Development of small-scale heating and sub-shock impact experiments for novel explosives

At the novel design stage, explosive sensitivity is characterized by a suite of empirical methods, with the drop-weight impact test being one of the most common. Though the drop-weight test allows for the rapid and cost-effective characterization of explosive safety, reactions are identified by simple diagnostics such as sound level thresholds or gas production, which can obscure the complex initiation phenomena that are occurring. An impact generates heat through a range of compaction, flow, and dissipation mechanisms, which can lead to chemical decomposition, depending on the reaction rates of each explosive.
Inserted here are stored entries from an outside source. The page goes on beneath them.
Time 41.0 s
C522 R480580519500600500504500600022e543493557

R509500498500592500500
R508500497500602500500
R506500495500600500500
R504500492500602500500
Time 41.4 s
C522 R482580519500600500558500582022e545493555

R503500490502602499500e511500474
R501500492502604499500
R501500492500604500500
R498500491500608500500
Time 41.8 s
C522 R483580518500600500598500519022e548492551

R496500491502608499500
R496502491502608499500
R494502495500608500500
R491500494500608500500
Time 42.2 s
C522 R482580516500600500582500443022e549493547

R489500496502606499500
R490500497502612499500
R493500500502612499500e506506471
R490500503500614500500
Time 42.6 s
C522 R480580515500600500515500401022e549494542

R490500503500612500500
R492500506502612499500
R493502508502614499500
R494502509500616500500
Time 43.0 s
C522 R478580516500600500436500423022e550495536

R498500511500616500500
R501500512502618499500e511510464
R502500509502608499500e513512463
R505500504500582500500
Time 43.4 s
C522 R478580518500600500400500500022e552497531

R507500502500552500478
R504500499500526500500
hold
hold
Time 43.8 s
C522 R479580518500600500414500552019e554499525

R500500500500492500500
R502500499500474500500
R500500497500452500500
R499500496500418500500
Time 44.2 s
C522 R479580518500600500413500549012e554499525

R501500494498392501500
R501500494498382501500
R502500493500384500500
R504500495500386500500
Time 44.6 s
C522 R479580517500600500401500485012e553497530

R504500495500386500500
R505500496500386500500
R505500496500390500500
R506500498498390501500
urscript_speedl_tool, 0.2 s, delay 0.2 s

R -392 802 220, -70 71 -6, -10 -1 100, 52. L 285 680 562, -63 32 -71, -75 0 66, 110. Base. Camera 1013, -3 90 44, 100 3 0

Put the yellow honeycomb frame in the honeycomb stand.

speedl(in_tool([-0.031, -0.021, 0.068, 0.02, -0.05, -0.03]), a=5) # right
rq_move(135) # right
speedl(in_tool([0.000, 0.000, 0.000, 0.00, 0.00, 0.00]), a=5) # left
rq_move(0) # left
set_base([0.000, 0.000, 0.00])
In order to deconvolute the various contributions to the sub-shock ignition and propagation of explosive reactions, we will discuss the development, modeling, and early results for two new high-throughput tests designed for small amounts of explosives. The High Explosives Initiation Time (HEIT) test utilizes a 250 Joule pulsed power system to rapidly deliver electrical current to a small diameter needle filled with explosive, resulting in rapid and tunable heat delivery. Time-to-explosion data versus input temperature allow for Arrhenius kinetics information to be obtained and used in predictive modeling. Once an intrinsic sensitivity to temperature is established, we utilize plastic and viscous flow hydrocode modeling to predict how specific explosive samples will dissipate heat during rapid, sub-shock compression. These modeling results integrate with a second test, the Viscoplastic flow Ignition and Propagation Imaging of Reactions (VIPIR): a high-throughput, tunable drop tower with high-speed visible imaging. The history of previous rapid heating and drop tower experiments will be discussed in the context of these initial results.